Bennett Hunter J, Fleenor Kristina, Weinhandl Joshua T
Department of Human Movement Sciences, Old Dominion University, 2016 Student Recreation Center, Norfolk, VA 23529, United States.
Department of Kinesiology, Recreation, and Sport Studies, The University of Tennessee, 322 HPER Building, 1914 Andy Holt Avenue, Knoxville, TN 37996-2700, United States.
J Biomech. 2018 Nov 16;81:122-131. doi: 10.1016/j.jbiomech.2018.10.003. Epub 2018 Oct 14.

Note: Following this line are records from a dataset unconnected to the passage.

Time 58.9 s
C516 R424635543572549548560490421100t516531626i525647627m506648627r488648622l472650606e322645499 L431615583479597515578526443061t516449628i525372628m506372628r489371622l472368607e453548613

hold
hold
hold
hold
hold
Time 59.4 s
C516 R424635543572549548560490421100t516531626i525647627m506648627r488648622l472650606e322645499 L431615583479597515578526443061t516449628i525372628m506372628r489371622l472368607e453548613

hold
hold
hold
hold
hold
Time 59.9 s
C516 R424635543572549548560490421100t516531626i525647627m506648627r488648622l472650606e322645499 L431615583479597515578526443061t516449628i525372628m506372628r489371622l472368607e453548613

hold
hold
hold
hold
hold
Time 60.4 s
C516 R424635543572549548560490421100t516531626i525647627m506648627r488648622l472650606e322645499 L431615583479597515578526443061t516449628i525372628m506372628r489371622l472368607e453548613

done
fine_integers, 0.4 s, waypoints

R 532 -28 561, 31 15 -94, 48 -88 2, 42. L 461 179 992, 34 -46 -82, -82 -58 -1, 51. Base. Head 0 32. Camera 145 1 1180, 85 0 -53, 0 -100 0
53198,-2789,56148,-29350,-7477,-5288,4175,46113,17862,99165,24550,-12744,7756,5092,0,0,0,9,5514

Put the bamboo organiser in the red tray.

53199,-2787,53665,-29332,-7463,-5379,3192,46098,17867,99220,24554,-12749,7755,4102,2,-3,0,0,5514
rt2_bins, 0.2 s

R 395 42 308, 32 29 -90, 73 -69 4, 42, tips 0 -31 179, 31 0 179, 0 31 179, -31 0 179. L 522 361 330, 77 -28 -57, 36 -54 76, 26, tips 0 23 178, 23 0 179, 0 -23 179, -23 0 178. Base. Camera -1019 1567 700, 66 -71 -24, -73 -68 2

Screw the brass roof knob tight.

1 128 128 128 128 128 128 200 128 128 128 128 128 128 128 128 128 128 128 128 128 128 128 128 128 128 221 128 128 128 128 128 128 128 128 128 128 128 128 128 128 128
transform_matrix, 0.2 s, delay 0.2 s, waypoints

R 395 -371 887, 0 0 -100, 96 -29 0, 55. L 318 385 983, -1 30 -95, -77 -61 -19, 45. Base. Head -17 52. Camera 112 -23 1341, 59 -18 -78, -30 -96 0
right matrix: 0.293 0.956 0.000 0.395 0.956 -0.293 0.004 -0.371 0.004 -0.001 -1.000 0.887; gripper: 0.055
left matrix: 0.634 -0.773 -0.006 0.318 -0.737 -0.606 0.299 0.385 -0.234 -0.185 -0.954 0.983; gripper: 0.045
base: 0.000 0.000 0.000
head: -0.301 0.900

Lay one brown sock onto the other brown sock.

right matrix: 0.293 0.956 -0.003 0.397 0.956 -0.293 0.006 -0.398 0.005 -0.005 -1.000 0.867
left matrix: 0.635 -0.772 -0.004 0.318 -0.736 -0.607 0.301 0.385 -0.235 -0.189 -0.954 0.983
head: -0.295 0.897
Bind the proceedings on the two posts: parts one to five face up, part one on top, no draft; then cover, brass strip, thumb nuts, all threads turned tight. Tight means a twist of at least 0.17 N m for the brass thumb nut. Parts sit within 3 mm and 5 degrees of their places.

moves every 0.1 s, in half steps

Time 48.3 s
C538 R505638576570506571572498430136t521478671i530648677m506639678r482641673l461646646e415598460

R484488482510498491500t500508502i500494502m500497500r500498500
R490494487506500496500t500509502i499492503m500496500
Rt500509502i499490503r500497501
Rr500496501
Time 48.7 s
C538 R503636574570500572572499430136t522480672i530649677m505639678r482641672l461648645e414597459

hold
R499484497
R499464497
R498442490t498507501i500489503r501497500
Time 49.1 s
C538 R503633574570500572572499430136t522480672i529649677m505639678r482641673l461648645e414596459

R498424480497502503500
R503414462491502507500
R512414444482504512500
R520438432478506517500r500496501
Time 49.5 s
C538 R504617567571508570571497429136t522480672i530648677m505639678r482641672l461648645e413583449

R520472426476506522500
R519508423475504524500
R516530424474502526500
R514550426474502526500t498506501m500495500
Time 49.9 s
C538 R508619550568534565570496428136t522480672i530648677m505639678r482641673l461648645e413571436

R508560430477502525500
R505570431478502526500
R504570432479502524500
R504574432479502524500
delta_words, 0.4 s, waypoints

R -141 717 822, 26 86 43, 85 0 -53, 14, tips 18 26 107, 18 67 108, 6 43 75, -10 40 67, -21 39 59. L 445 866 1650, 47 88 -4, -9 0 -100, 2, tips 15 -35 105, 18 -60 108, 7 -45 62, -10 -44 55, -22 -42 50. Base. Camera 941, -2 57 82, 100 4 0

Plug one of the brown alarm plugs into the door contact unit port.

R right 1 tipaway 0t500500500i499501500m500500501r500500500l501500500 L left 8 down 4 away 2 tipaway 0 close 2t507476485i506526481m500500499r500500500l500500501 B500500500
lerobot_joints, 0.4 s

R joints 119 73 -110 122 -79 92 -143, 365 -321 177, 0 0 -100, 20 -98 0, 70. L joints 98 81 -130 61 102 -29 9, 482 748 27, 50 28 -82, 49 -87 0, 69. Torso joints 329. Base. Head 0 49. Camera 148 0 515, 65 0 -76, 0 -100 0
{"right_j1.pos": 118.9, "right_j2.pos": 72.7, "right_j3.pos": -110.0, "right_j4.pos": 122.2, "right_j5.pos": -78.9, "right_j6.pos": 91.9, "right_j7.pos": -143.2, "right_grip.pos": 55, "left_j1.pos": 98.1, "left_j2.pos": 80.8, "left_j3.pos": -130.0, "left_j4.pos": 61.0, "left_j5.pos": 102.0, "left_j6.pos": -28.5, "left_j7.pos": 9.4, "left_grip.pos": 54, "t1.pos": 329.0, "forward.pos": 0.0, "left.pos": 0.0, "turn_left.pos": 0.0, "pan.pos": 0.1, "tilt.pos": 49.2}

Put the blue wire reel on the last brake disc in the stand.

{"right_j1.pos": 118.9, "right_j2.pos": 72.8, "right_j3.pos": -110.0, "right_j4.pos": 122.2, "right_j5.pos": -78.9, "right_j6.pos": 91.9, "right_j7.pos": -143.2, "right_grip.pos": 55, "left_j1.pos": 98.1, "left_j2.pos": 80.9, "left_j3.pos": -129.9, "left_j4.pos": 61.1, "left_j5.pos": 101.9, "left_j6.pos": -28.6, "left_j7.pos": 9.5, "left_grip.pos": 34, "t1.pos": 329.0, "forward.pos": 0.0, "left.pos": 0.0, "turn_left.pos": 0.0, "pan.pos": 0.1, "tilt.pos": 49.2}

Many methodologies exist to predict the hip joint center (HJC), of which regression based on anatomical landmarks appear most common. Despite the fact that predicted HJC locations vary depending upon chosen method, inter-study comparisons and inferences about populations are commonly made. The purpose of this study was to create a normative database of hip and knee biomechanics during walking, running, and single leg landings based on five commonly utilized HJC methods to serve as a reference for inter-study comparisons. Secondarily, we devised to provide comparisons of peak knee angles and hip angles, moments, and powers from the five HJC methods. Thirty healthy young adults performed walking, running, and single leg landing tasks at self-selected speeds (walking/running) and at 90% of their maximum jump height (landing). Three-dimensional motion capture and ground reaction forces were collected during all tasks. Five different HJC prediction methods: Bell, Davis, Hara, Harrington, and Greater Trochanter were implemented separately in a 6 degree of freedom model. Predicted HJC locations, direct kinematics, and inverse dynamics were computed for all tasks. Predicted HJC mediolateral, anteroposterior, and superior-inferior locations differed between methods by an average of 1.3, 2.9, and 1.4 cm, respectively. A database was created using the mean of all subjects for all five methods. In addition, one-way ANOVAs were used to compare triplanar peak angles, moments, and powers between the methods. The database of hip and knee biomechanics illustrates (1) variability between methods increases with more dynamic tasks (running/landing vs. walking) and (2) frontal and transverse plane hip and knee biomechanics are more variable between methods. Comparisons between methods found 38 and 16 main effect differences in hip and knee biomechanics, respectively. The Greater Trochanter method provided the most differences compared with other methods, while the Davis method provided the least differences. The database constructed provides an important reference for inter-study comparisons and details the impact of anatomical regression methods for predicting the HJC.
存在多种预测髋关节中心(HJC)的方法,其中基于解剖标志点的回归方法似乎最为常见。尽管预测的HJC位置因所选方法而异,但不同研究之间的比较以及对人群的推断却很常见。本研究的目的是基于五种常用的HJC方法创建一个关于步行、跑步和单腿着地时髋膝关节生物力学的标准数据库,作为不同研究之间比较的参考。其次,我们打算对五种HJC方法的膝关节和髋关节峰值角度、力矩和功率进行比较。30名健康的年轻成年人以自我选择的速度(步行/跑步)以及其最大跳跃高度的90%(着地)进行步行、跑步和单腿着地任务。在所有任务过程中收集三维运动捕捉数据和地面反作用力。在一个六自由度模型中分别实施五种不同的HJC预测方法:贝尔(Bell)、戴维斯(Davis)、原田(Hara)、哈灵顿(Harrington)和大转子(Greater Trochanter)。计算所有任务的预测HJC位置、直接运动学和逆动力学。不同方法预测的HJC内外侧、前后和上下位置平均分别相差1.3厘米、2.9厘米和1.4厘米。使用所有五种方法中所有受试者的平均值创建了一个数据库。此外,使用单因素方差分析来比较不同方法之间的三平面峰值角度、力矩和功率。髋膝关节生物力学数据库表明:(1)不同方法之间的变异性随着任务动态性增强(跑步/着地与步行相比)而增加;(2)不同方法之间,额状面和横断面的髋膝关节生物力学变异性更大。不同方法之间的比较发现,髋膝关节生物力学分别有38个和16个主要效应差异。与其他方法相比,大转子方法的差异最多,而戴维斯方法的差异最少。构建的数据库为不同研究之间的比较提供了重要参考,并详细说明了解剖回归方法对预测HJC的影响。